The last step before running the model is to specify the loss function, the optimizer and the metric.
For multiclassification problem the most widely used one is categorical cross entropy.
Besides the popular gradient descent optimizer (with its versions , stochastic gradient descent and mini batch gradient descent), there exist other ones such as adam , adadelta, mrsprop (the first one will be used for our case). In practice sometimes we finetune the hyperparameters by changing these optimizers.
For classification problems we have many metrics, the famous ones are: accuracy (used for our case), roc, area under roc, precision.
model %>% compile(loss= "categorical_crossentropy", optimizer="adam", metrics="accuracy")
At this stage everything is ready to train our model by calling the function fit. the epoch value is the number of iterations or the gradient descent steps, and the validation_split is the holdout samples used for assessment, here four images. I have run this model before and in oreder to avoide running it again i have commented the script by #, if you want to run it just uncomment the script.
#history <- model %>% #fit(trainall, trainy, epoch=50, validation_split=0.2)
unlike machine learning model in which we can set a seed to get the result reproducible, here each time we rerun the model we get different result. In practice, we intentionally rerun the model many times to improve the model performance, and ones we get the best one we save it as follows:
#save_model_hdf5(model, "modelcnn.h5")
And we can load it again as follows:
model <- load_model_hdf5("modelcnn.h5")
The history object has all the necessary information such as the metric values for each epoch , so we can extract this informatiton to create a plot as follows.

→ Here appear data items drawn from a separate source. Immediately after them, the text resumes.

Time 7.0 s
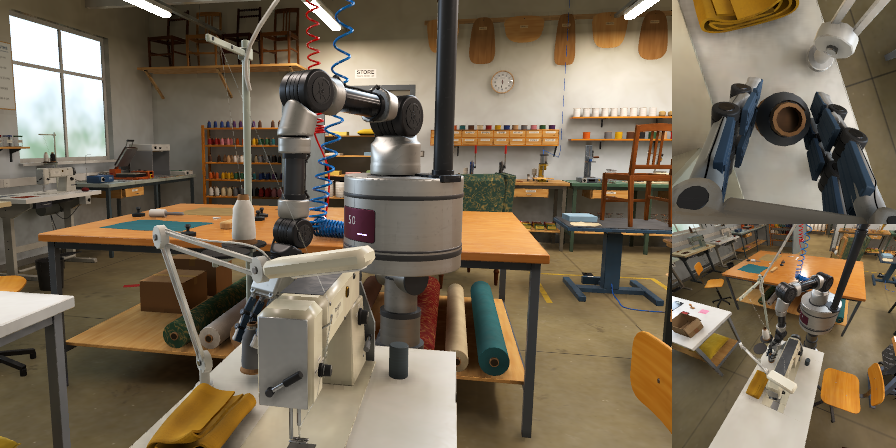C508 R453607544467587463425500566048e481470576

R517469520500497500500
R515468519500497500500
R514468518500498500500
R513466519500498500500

#train_loss <- history$metrics$loss #valid_loss <- history$metrics$val_loss #train_acc <- history$metrics$accuracy #valid_acc <- history$metrics$val_accuracy #epoch <- 1:50 #df <- tibble::tibble(epoch,train_loss,valid_loss,train_acc,valid_acc) library(ggplot2) #p1 <- ggplot(df,aes(x=epoch, train_loss))+ # geom_point(size=1, color="blue")+ # geom_point(aes(x=epoch, valid_loss), size=1, color="red")+ # ylab("Loss") #ggsave("plot_loss.jpg", p1, device = "jpeg", width = 20, height = 15, units = "cm")
As you notice all the above codes have not been executed to avoide the issue discussed above and to make things simple. here we load the saved plot.

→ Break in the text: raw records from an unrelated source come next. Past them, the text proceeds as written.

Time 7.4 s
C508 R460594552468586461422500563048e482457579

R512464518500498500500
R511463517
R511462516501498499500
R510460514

par(mar=c(0,0,0,0)) plot(as.raster(readImage("plot_loss.jpg")))
This plot shows the loss values for both the training set (in blue) and the validation set (in red), we see that the training loss consistently increases whereas the validation loss largely oscillating reflecting the less capability of the model to well predict the new unseen examples. The same conclusion can be induced from the following plot for the accuracy metric.
#p2 <- ggplot(df,aes(x=epoch, train_acc))+ #geom_point(size=1, color="blue")+ #geom_point(aes(x=epoch, valid_acc), size=1, color="red")+ # ylab("accuracy") #ggsave("plot_acc.jpg", p2, device = "jpeg", width = 20, height = 15, units = "cm")

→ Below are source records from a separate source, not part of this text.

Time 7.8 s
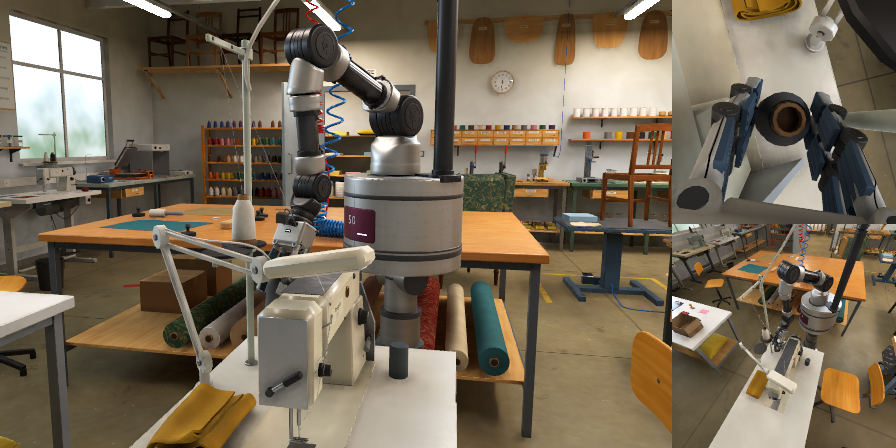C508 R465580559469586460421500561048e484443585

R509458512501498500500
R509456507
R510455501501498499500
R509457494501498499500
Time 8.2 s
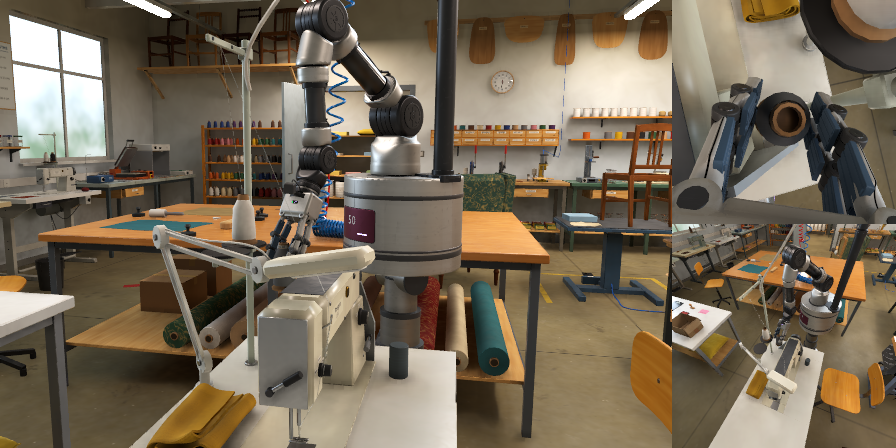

Here also we do the same thing
par(mar=c(0,0,0,0)) plot(as.raster(readImage("plot_acc.jpg")))
Note: we coud have used directly the plot function , plot(history), but doing so we will get different plot each time we knit the document.
Model Evaluation
We can evaluate the model performance using the training set as follows:
train_evaluate<- evaluate(model, trainall, trainy)
With this first architecture we get a high accuracy rate 95.24% and the loss is 0.0832. However, you should be cautious when this rate is very high since it is computed from the training data which in many cases reflects the overfitting problem2. The best evaluation thus is that based on the testing set.
test_evaluate<- evaluate(model, testall, testy)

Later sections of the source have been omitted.